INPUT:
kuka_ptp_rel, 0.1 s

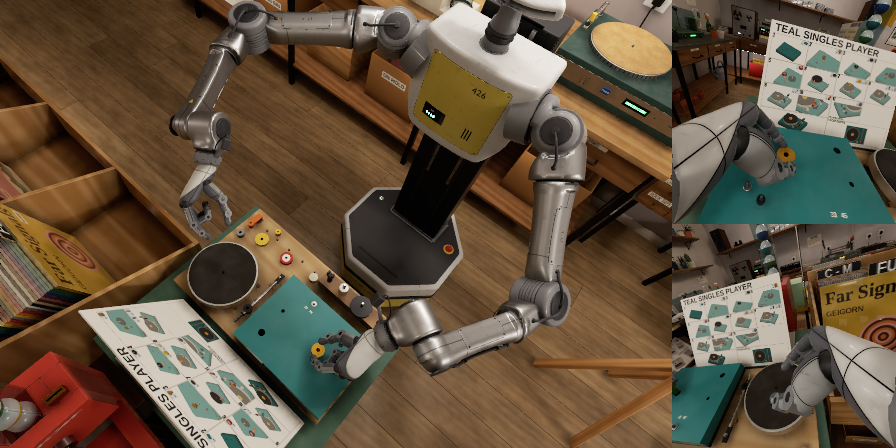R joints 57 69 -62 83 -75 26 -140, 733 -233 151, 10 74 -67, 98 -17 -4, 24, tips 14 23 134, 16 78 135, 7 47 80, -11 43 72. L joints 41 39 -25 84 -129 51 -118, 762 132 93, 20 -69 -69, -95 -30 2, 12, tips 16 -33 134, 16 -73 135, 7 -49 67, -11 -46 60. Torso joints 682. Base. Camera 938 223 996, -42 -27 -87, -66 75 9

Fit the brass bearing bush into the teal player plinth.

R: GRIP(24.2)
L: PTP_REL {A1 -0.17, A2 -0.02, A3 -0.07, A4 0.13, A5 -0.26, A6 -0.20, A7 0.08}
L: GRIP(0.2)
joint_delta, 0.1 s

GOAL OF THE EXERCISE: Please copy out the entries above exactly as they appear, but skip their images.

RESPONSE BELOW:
kuka_ptp_rel, 0.1 s

R joints 57 69 -62 83 -75 26 -140, 733 -233 151, 10 74 -67, 98 -17 -4, 24, tips 14 23 134, 16 78 135, 7 47 80, -11 43 72. L joints 41 39 -25 84 -129 51 -118, 762 132 93, 20 -69 -69, -95 -30 2, 12, tips 16 -33 134, 16 -73 135, 7 -49 67, -11 -46 60. Torso joints 682. Base. Camera 938 223 996, -42 -27 -87, -66 75 9

Fit the brass bearing bush into the teal player plinth.

R: GRIP(24.2)
L: PTP_REL {A1 -0.17, A2 -0.02, A3 -0.07, A4 0.13, A5 -0.26, A6 -0.20, A7 0.08}
L: GRIP(0.2)
joint_delta, 0.1 s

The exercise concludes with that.